One of his chief difficulties was caused by the sullen and
menacing demeanour of the Northern powers. Denmark and Sweden had
at one time seemed disposed to join the coalition; but they had
early become cold, and were fast becoming hostile. From France
they flattered themselves that they had little to fear. It was
not very probable that her armies would cross the Elbe, or that
her fleets would force a passage through the Sound. But the naval
strength of England and Holland united might well excite
apprehension at Stockholm and Copenhagen. Soon arose vexatious
questions of maritime right, questions such as, in almost every
extensive war of modern times, have arisen between belligerents
and neutrals. The Scandinavian princes complained that the
legitimate trade between the Baltic and France was tyrannically
interrupted. Though they had not in general been on very friendly
terms with each other, they began to draw close together,
intrigued at every petty German court, and tried to form what
William called a Third Party in Europe. The King of Sweden, who,
as Duke of Pomerania, was bound to send three thousand men for
the defence of the Empire, sent, instead of them, his advice that
the allies would make peace on the best terms which they could
get.285 The King of Denmark seized a great number of Dutch
merchantships, and collected in Holstein an army which caused no
small uneasiness to his neighbours. "I fear," William wrote, in
an hour of deep dejection, to Heinsius, "I fear that the object
of this Third Party is a peace which will bring in its train the
slavery of Europe. The day will come when Sweden and her
confederates will know too late how great an error they have
committed. They are farther, no doubt, than we from the danger;
and therefore it is that they are thus bent on working our ruin
and their own. That France will now consent to reasonable terms
is not to be expected; and it were better to fall sword in hand
than to submit to whatever she may dictate."286

While the King was thus disquieted by the conduct of the Northern
powers, ominous signs began to appear in a very different
quarter. It had, from the first, been no easy matter to induce
sovereigns who hated, and who, in their own dominions,
persecuted, the Protestant religion, to countenance the
revolution which had saved that religion from a great peril. But
happily the example and the authority of the Vatican had overcome
their scruples. Innocent the Eleventh and Alexander the Eighth
had regarded William with ill concealed partiality. He was not
indeed their friend; but he was their enemy's enemy; and James
had been, and, if restored, must again be, their enemy's vassal.
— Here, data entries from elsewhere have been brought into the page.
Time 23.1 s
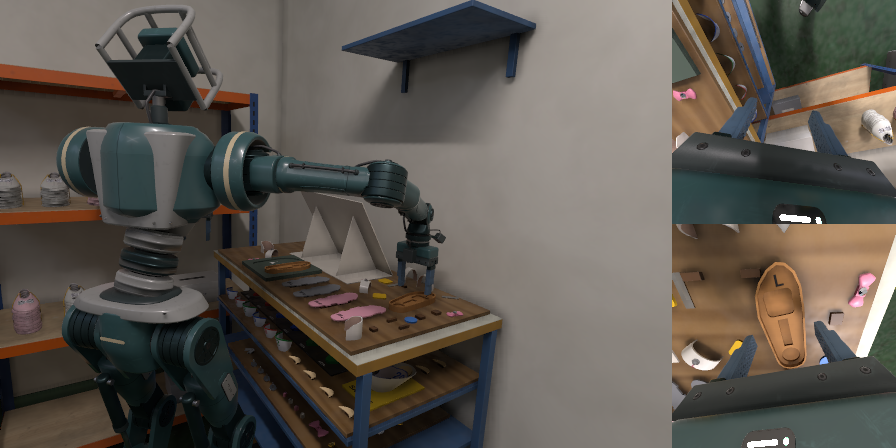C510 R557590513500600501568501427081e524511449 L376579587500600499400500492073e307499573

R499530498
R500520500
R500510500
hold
To the heretic nephew therefore they gave their effective
support, to the orthodox uncle only compliments and benedictions.
But Alexander the Eighth had occupied the papal throne little
more than fifteen months. His successor, Antonio Pignatelli, who
took the name of Innocent the Twelfth, was impatient to be
reconciled to Lewis. Lewis was now sensible that he had committed
a great error when he had roused against himself at once the
spirit of Protestantism and the spirit of Popery. He permitted
the French Bishops to submit themselves to the Holy See. The
dispute, which had, at one time, seemed likely to end in a great
Gallican schism, was accommodated; and there was reason to
believe that the influence of the head of the Church would be
exerted for the purpose of severing the ties which bound so many
Catholic princes to the Calvinist who had usurped the British
throne.

Meanwhile the coalition, which the Third Party on one side and
the Pope on the other were trying to dissolve, was in no small
danger of falling to pieces from mere rottenness. Two of the
allied powers, and two only, were hearty in the common cause;
England, drawing after her the other British kingdoms; and
Holland, drawing after her the other Batavian commonwealths.
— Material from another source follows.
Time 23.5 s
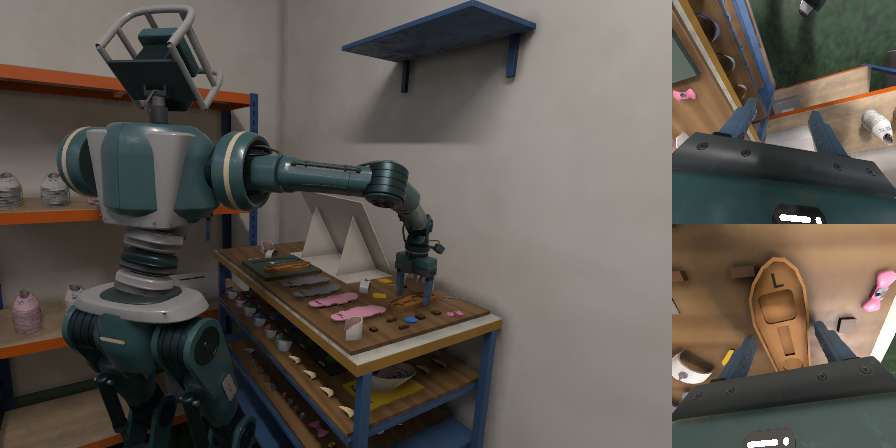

England and Holland were indeed torn by internal factions, and
were separated from each other by mutual jealousies and
antipathies; but both were fully resolved not to submit to French
domination; and both were ready to bear their share, and more
than their share, of the charges of the contest. Most of the
members of the confederacy were not nations, but men, an Emperor,
a King, Electors, Dukes; and of these men there was scarcely one
whose whole soul was in the struggle, scarcely one who did not
hang back, who did not find some excuse for omitting to fulfil
his engagements, who did not expect to be hired to defend his own
rights and interests against the common enemy. But the war was
the war of the people of England and of the people of Holland.
Had it not been so, the burdens which it made necessary would not
have been borne by either England or Holland during a single
year. When William said that he would rather die sword in hand
than humble himself before France, he expressed what was felt,
not by himself alone, but by two great communities of which he
was the first magistrate. With those two communities, unhappily,
other states had little sympathy. Indeed those two communities
were regarded by other states as rich, plaindealing, generous
dupes are regarded by needy sharpers. England and Holland were
wealthy; and they were zealous. Their wealth excited the cupidity
of the whole alliance; and to that wealth their zeal was the key.
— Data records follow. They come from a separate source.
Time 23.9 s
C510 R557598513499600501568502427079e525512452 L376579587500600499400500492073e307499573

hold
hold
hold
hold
They were persecuted with sordid importunity by all their
confederates, from Caesar, who, in the pride of his solitary
dignity, would not honour King William with the title of Majesty,
down to the smallest Margrave who could see his whole
principality from the cracked windows of the mean and ruinous old
house which he called his palace. It was not enough that England
and Holland furnished much more than their contingents to the war
by land, and bore unassisted the whole charge of the war by sea.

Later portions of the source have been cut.